Abstract

Abstract Recently we introduced a new polyurethane (PU) membrane synthesized from polypropylene glycol (PPG), hexamethylene diisocyanate (HDI), and 1, 4‐butane diol (BDO), and then studied the performance of the membrane for CO 2 removal. This paper presents a novel application of the PPG‐HDI‐BDO membrane for separation of H 2 S in binary and ternary gas mixtures. The gas transport properties of the membrane in binary H 2 S/CH 4 and ternary CH 4 /CO 2 /H 2 S gas mixtures at different temperatures, pressures, and gas compositions are investigated.

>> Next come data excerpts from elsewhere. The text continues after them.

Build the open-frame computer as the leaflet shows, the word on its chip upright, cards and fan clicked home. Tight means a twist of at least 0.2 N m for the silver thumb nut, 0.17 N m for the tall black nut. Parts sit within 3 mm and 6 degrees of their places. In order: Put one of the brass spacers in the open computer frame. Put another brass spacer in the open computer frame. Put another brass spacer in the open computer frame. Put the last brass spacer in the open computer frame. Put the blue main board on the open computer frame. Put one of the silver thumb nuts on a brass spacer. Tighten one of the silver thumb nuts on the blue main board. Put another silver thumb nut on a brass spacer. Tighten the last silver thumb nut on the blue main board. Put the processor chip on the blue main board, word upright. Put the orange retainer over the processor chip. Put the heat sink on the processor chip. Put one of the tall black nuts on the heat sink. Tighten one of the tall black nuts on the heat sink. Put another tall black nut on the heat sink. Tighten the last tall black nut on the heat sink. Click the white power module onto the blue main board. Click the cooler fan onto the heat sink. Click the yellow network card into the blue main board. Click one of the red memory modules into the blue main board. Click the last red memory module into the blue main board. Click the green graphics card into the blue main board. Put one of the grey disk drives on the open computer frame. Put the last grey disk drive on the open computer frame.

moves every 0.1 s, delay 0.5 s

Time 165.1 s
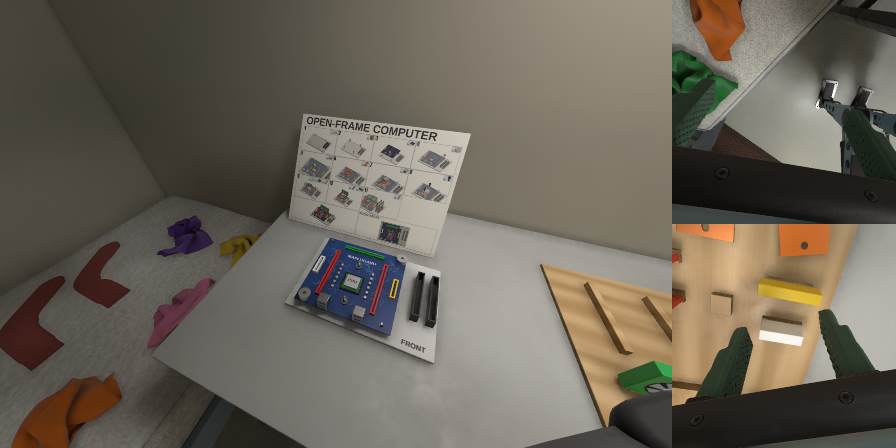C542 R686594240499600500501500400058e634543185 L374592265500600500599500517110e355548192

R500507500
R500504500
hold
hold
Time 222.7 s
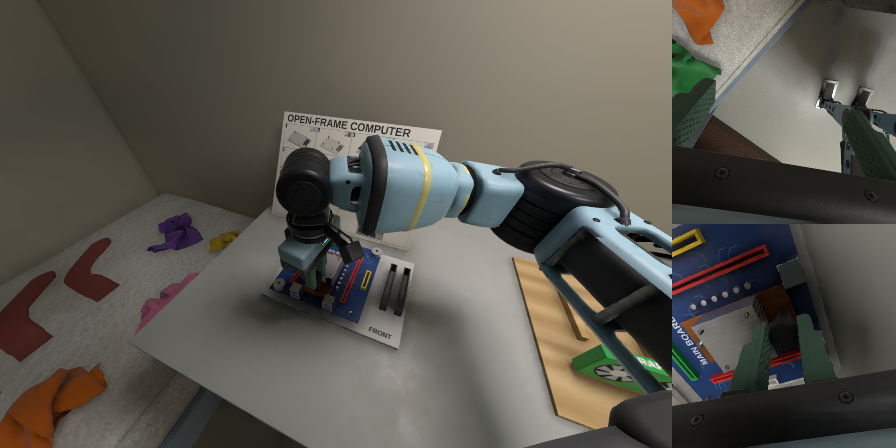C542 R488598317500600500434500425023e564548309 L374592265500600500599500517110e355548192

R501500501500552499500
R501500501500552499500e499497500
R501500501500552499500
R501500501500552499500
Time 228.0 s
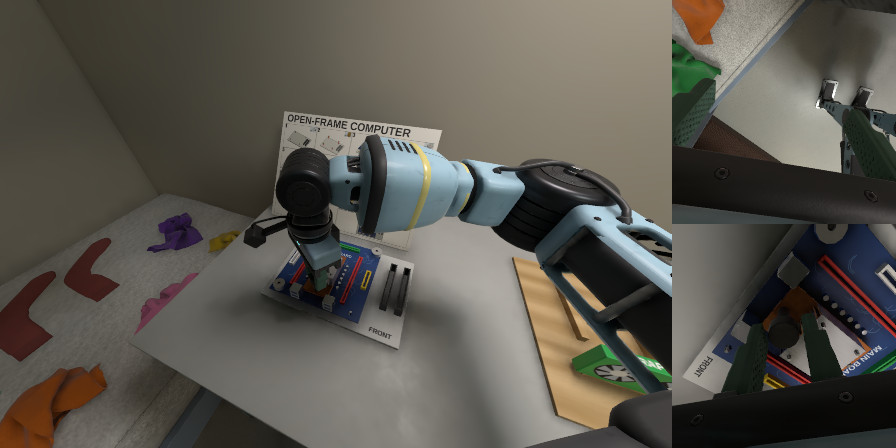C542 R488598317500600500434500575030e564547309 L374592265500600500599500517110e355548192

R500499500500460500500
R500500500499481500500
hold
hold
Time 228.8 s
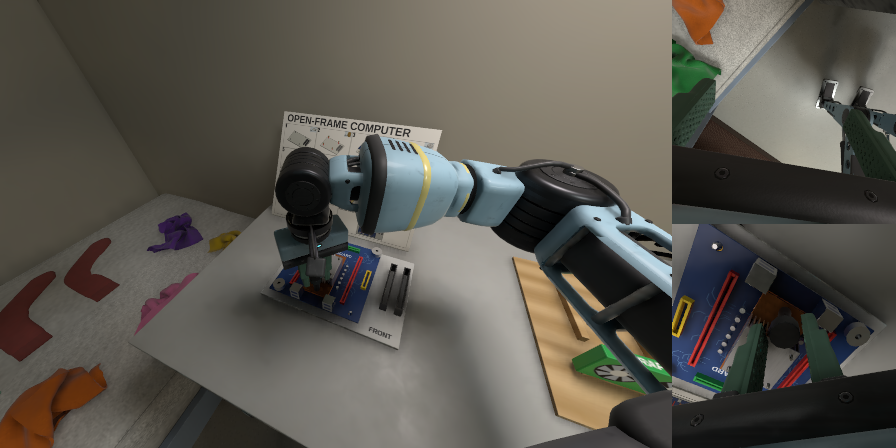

Permeation tests show that the membrane has a high H 2 S/CH 4 selectivity (27.2), an outstanding H 2 S permeability of 790 Barrer, and a remarkable CO 2 permeability of 473 Barrer. The H 2 S permeability of 790 Barrer is the highest reported to this date for all PU membranes. The H 2 S permeability and H 2 S/CH 4 selectivity of the membrane increases with temperature. As the operating pressure increases, the CO 2 /CH 4 and H 2 S/CH 4 selectivities of the membrane increases. H 2 S and CO 2 permeabilities and H 2 S/CH 4 and CO 2 /CH 4 selectivities increase, as the H 2 S content of the feed increases. Solubility is most likely the dominant mechanism of gas permeation in this membrane. As the CO 2 content of the feed stream increases, the H 2 S permeability and H 2 S/CH 4 selectivity of the membrane decreases. The membrane has maximum H 2 S/CH 4 selectivities of 27.4 in binary H 2 S/CH 4 (with 0.075 mol% H 2 S) and 27.2 in ternary CH 4 /CO 2 /H 2 S (with 0.66 mol% H 2 S).